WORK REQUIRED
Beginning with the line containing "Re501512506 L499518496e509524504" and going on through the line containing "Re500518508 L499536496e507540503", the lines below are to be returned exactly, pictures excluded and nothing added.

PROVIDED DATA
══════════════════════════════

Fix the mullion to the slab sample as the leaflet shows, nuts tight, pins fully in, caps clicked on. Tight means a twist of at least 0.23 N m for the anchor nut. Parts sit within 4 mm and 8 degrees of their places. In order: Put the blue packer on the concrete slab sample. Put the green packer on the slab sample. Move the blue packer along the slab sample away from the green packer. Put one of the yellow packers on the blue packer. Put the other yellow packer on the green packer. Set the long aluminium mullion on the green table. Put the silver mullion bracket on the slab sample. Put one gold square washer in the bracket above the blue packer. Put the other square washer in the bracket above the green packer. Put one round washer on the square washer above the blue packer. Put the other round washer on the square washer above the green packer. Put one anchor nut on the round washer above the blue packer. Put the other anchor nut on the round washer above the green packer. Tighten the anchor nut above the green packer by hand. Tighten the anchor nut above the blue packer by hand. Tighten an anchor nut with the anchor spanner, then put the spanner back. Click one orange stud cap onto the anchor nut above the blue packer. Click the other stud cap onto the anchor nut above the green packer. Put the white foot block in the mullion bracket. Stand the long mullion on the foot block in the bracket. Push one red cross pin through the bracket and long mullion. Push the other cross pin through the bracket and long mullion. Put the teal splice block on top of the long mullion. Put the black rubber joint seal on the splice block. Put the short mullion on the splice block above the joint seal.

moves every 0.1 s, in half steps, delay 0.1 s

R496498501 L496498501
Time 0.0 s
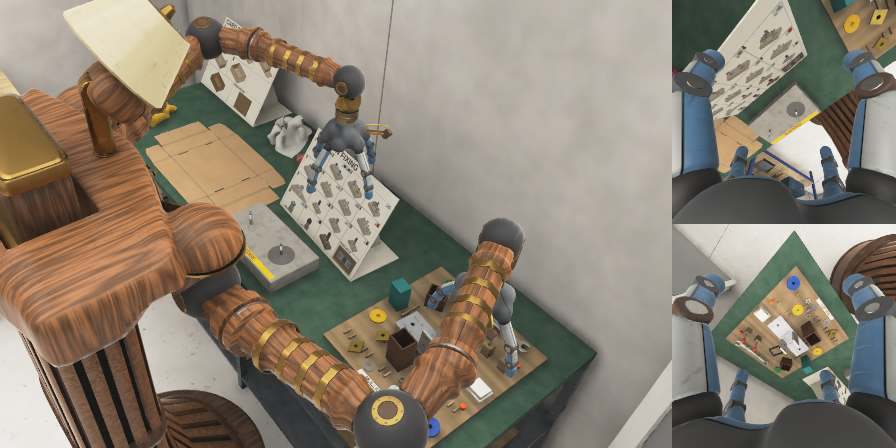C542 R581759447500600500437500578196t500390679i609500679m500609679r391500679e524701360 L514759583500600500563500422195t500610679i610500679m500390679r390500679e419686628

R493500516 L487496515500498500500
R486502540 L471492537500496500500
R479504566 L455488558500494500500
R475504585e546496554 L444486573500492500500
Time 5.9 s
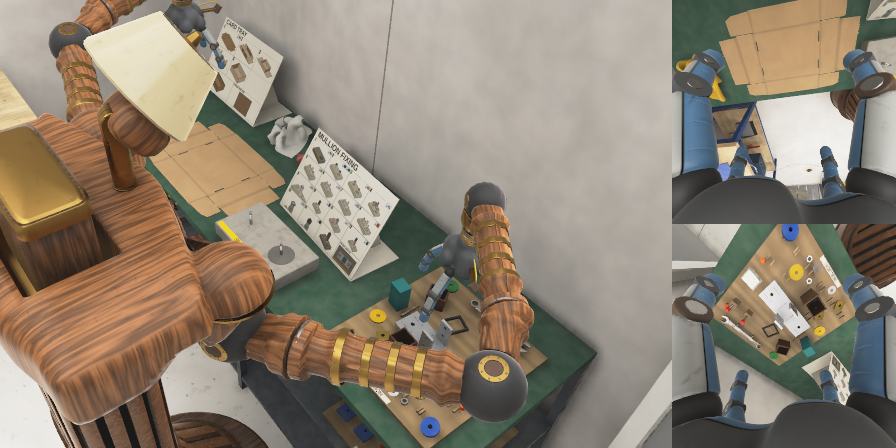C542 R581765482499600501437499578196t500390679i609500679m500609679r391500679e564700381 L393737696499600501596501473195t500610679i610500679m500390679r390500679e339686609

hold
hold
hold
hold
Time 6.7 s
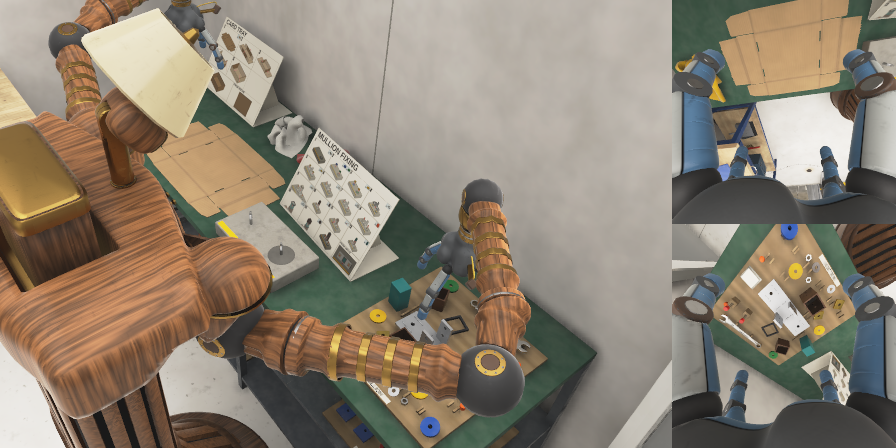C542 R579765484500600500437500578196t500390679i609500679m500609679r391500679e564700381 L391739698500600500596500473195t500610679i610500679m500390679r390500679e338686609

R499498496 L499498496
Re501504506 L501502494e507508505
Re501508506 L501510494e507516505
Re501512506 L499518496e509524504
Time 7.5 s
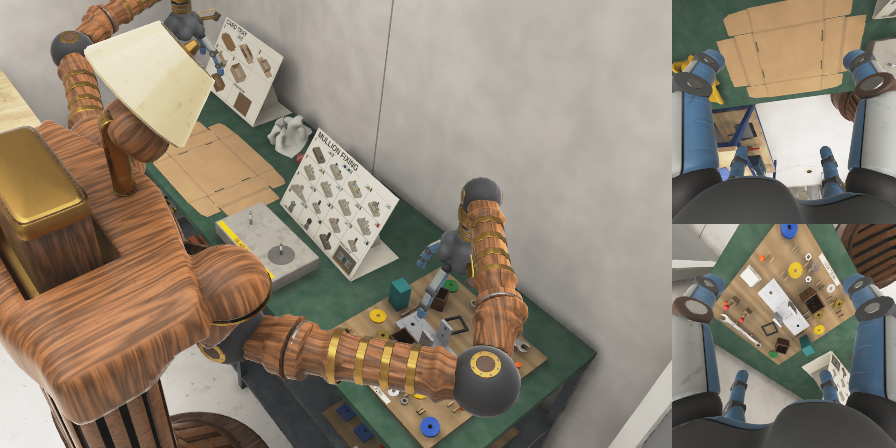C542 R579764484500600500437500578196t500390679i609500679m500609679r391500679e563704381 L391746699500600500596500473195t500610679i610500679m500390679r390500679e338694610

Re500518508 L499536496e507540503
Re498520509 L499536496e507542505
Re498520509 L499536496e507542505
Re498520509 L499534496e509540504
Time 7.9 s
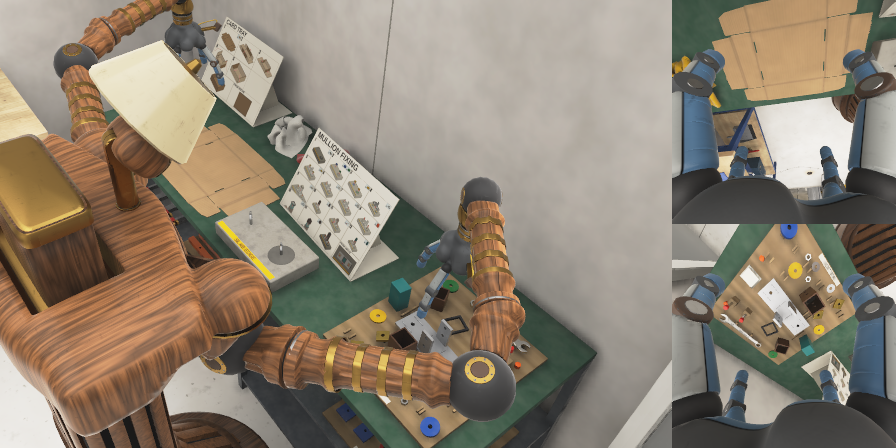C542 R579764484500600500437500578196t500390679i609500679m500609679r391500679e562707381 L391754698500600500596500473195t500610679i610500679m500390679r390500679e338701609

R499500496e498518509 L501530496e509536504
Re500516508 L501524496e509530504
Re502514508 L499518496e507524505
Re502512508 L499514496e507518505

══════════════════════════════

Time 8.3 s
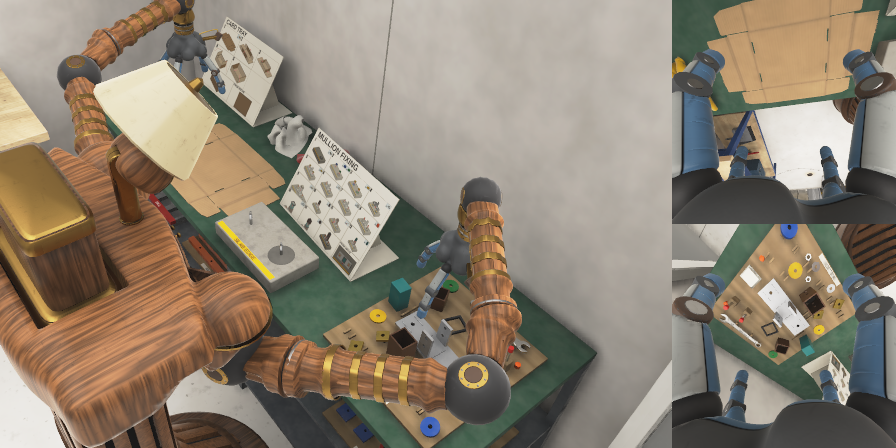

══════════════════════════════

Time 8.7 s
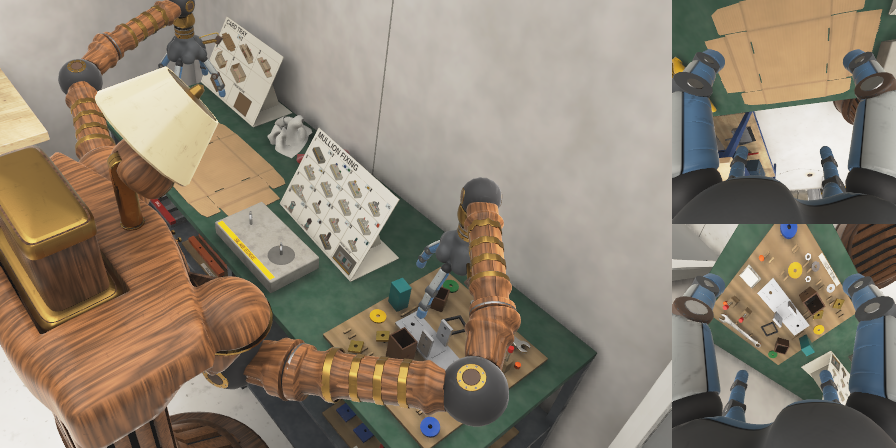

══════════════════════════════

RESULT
Re501512506 L499518496e509524504
Time 7.5 s
C542 R579764484500600500437500578196t500390679i609500679m500609679r391500679e563704381 L391746699500600500596500473195t500610679i610500679m500390679r390500679e338694610

Re500518508 L499536496e507540503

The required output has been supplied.